FC: flower color [(white (W) and purple (P)]; PC: pubescence color [(brown (B) and gray (G)]; GH: growth habit: [determinate (D), seml-determlnate (SD), and Indeterminate (I)]; DF: days to flowering; DM: days to physiological maturity; H: average plant height at maturity; NN: average number of nodes.
The subsequent evaluation of these lines in MET should guarantee the genotype-by-environment interaction (GxE) assessment to select the future phenotypically stable variety or varieties with a higher genetic potential to be cultivated in Oxisols of the Orinoquia region.
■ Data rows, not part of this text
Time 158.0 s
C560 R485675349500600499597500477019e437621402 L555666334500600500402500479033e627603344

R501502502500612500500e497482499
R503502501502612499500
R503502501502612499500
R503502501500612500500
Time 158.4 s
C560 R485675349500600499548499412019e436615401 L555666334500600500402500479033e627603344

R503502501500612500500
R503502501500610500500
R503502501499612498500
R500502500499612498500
However, although there was broad variability in the population of soybean lines/varieties under study, the genetic base of the genetic breeding program remains narrow. Access to foreign germ-plasm and the implementation of moderate genotyping and high-performance phenotyping tools are necessary to accelerate the genetic gain of future cultivars for current and potential areas of Colombia through genomic selection.
Conclusions
The application of mixed models using the REML/BLUP procedure allowed the generation of a standardized predictor (BLUPe) useful for the effective classification and selection of potential lines or varieties due to the high genetic merit obtained. With a heritability of 84.7% for GY and a selection pressure of 10%, six lines with positive BLUPe values ≥ 2.52 and grain yields higher than 3,519 kg ha-1 were identified: L-019, L-041, L-104, L-149, L-201, and L-202. These lines have an intermediate period to physiological maturation of 88-105 d after emergence, uniform drying, and good grain quality. These lines will be subjected to multi-environment yield trials to determine their phenotypic stability and select the line or lines with the highest genetic potential for ICA registration as a variety or varieties for the Colombian Orinoco.